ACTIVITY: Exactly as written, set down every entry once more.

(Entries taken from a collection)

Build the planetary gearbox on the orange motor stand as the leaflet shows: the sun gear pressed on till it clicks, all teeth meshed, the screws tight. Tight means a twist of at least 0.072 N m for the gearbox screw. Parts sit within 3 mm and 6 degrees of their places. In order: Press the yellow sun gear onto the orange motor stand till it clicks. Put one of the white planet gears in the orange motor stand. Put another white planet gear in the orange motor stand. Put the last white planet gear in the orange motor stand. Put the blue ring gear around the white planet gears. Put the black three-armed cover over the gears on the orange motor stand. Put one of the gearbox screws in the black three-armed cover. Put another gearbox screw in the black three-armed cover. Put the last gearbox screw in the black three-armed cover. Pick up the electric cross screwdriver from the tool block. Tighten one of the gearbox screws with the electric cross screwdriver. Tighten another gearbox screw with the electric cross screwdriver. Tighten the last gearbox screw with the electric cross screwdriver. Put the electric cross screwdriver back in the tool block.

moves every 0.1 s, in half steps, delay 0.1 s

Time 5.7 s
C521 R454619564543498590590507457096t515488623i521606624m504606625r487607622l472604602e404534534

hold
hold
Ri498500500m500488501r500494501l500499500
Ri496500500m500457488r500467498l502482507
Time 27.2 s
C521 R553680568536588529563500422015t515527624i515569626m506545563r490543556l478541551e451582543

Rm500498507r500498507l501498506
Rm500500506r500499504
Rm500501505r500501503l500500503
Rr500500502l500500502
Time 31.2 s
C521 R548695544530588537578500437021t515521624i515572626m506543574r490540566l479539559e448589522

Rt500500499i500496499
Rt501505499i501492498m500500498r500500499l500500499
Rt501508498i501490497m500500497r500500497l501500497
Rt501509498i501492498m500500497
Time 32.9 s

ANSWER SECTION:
Build the planetary gearbox on the orange motor stand as the leaflet shows: the sun gear pressed on till it clicks, all teeth meshed, the screws tight. Tight means a twist of at least 0.072 N m for the gearbox screw. Parts sit within 3 mm and 6 degrees of their places. In order: Press the yellow sun gear onto the orange motor stand till it clicks. Put one of the white planet gears in the orange motor stand. Put another white planet gear in the orange motor stand. Put the last white planet gear in the orange motor stand. Put the blue ring gear around the white planet gears. Put the black three-armed cover over the gears on the orange motor stand. Put one of the gearbox screws in the black three-armed cover. Put another gearbox screw in the black three-armed cover. Put the last gearbox screw in the black three-armed cover. Pick up the electric cross screwdriver from the tool block. Tighten one of the gearbox screws with the electric cross screwdriver. Tighten another gearbox screw with the electric cross screwdriver. Tighten the last gearbox screw with the electric cross screwdriver. Put the electric cross screwdriver back in the tool block.

moves every 0.1 s, in half steps, delay 0.1 s

Time 5.7 s
C521 R454619564543498590590507457096t515488623i521606624m504606625r487607622l472604602e404534534

hold
hold
Ri498500500m500488501r500494501l500499500
Ri496500500m500457488r500467498l502482507
Time 27.2 s
C521 R553680568536588529563500422015t515527624i515569626m506545563r490543556l478541551e451582543

Rm500498507r500498507l501498506
Rm500500506r500499504
Rm500501505r500501503l500500503
Rr500500502l500500502
Time 31.2 s
C521 R548695544530588537578500437021t515521624i515572626m506543574r490540566l479539559e448589522

Rt500500499i500496499
Rt501505499i501492498m500500498r500500499l500500499
Rt501508498i501490497m500500497r500500497l501500497
Rt501509498i501492498m500500497
Time 32.9 s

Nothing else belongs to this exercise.